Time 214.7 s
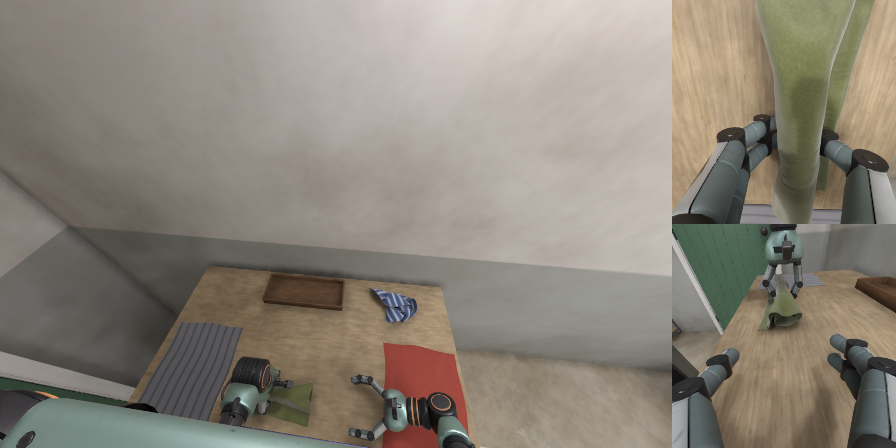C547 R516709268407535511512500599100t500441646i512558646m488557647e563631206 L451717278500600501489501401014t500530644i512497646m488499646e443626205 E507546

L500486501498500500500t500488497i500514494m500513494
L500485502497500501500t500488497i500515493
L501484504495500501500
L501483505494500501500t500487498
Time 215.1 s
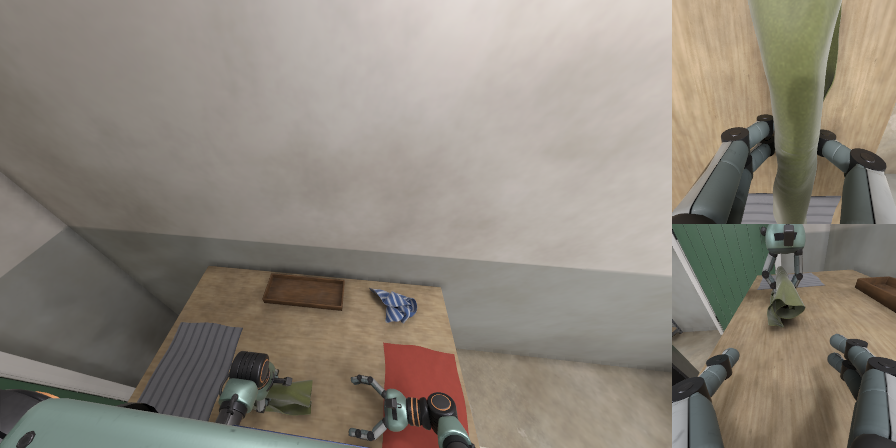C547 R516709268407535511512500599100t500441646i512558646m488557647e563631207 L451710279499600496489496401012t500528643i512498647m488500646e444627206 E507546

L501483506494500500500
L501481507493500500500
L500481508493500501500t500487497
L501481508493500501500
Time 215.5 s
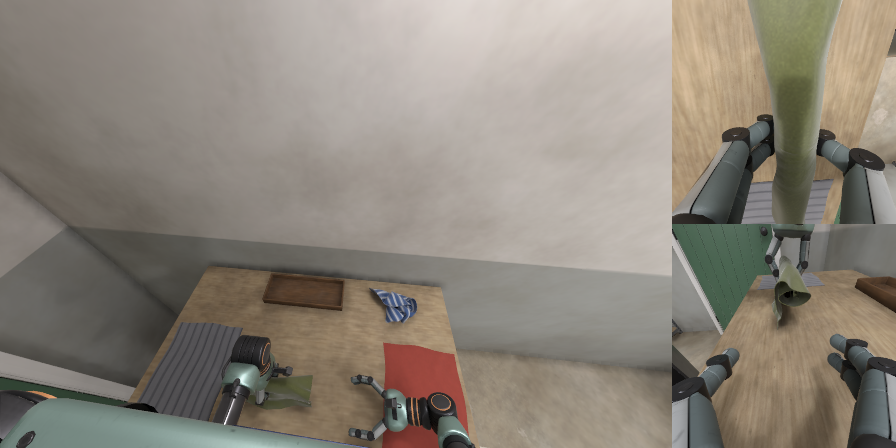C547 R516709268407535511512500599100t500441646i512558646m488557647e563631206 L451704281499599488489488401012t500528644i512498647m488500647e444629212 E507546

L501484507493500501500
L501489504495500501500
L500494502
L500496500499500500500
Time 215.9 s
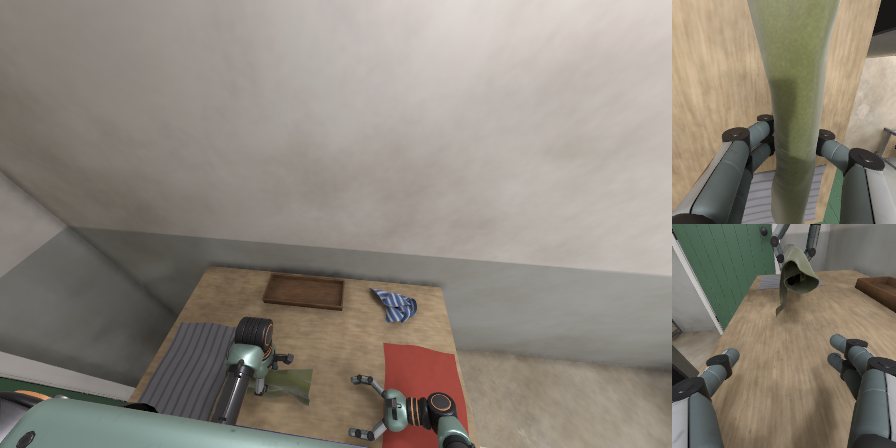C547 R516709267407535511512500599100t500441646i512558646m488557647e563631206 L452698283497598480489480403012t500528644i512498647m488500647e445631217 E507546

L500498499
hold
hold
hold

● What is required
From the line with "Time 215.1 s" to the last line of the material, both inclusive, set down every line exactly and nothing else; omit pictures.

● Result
Time 215.1 s
C547 R516709268407535511512500599100t500441646i512558646m488557647e563631207 L451710279499600496489496401012t500528643i512498647m488500646e444627206 E507546

L501483506494500500500
L501481507493500500500
L500481508493500501500t500487497
L501481508493500501500
Time 215.5 s
C547 R516709268407535511512500599100t500441646i512558646m488557647e563631206 L451704281499599488489488401012t500528644i512498647m488500647e444629212 E507546

L501484507493500501500
L501489504495500501500
L500494502
L500496500499500500500
Time 215.9 s
C547 R516709267407535511512500599100t500441646i512558646m488557647e563631206 L452698283497598480489480403012t500528644i512498647m488500647e445631217 E507546

L500498499
hold
hold
hold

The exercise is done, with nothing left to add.